Two grocery related stories:
Since my default lunch is always sandwiches, I decided to try getting salami at the supermarket on the way back from class. Unfortunately, we have only been taught integers in my language class so far, so I couldn't ask for a half pound. I was surprisingly unsuccessful in miming out a fraction. "Edy" *slash hand through air "ket." Like the idiot at charades I am, I did that maybe five times varying only the angle I which I moronically slashed my hand through the air. I think I tried one more time holding up my fingers as I said the number, but I quickly realized that it wasn't my pronunciation that was the problem. Eventually I just gave up and said "edy" (pronounced kind of like 'edge' but more like 'edj'). She inquired, pretty amusedly, "Egy kilo?" Oh yeah. Kilograms. I responded, crestfallen, "Igen," and received my 2.2 pounds of salami.

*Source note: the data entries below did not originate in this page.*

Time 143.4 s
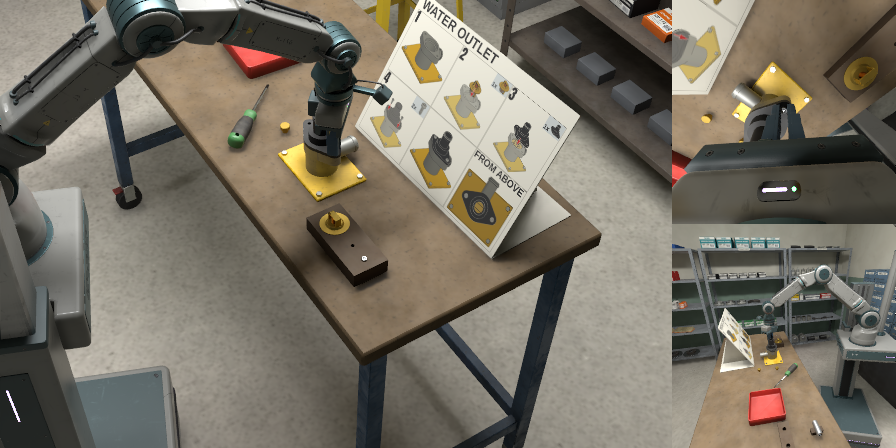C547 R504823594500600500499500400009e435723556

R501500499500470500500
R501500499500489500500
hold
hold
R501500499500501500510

My bet: she works on commission an intentionally misunderstood me.

I also bought yogurt from the supermarket for breakfast. I opened it up, started eating, and immediately something seemed off. It just... didn't taste right. At all. And the texture was all wrong. I looked at the expiration date. It was well into the future. I checked to make sure my refrigerator was working. It was. I checked the label again. It said "Yogúr" and underneath that "tejföl." I remembered my Spanish teacher telling the story of being "embarrassado" and warning of the danger of false cognates. "But," I thought, "I didn't like greek yogurt the first time I tried it. Now I love it." I bet this is just Hungarian, or more likely Turkish, style yogurt. Yeah, I bet 'tejföl' is just Hungarian for 'Turkish style." This whole time I'm sure I had a Hungarian dictionary within reach, since everything is within reach in this apartment. But, with flawless logic, I plowed on forcing myself to be open to new styles of yogurt.
Today we learned food words in Hungarian class. I turns out that the "Turkish style" yogurt I ate was just sour cream. I ate about a half-pint of pure sour cream. I feel kind of sick just thinking about it. Yogúr is actually a Hungarian dairy company (thus the capitalization), and 'tejföl' just means sour cream. I think having read so much Sherlock Holmes in so little time has really made me think I'm a lot more clever than I actually am.


I have not been able to eat yogurt since that day.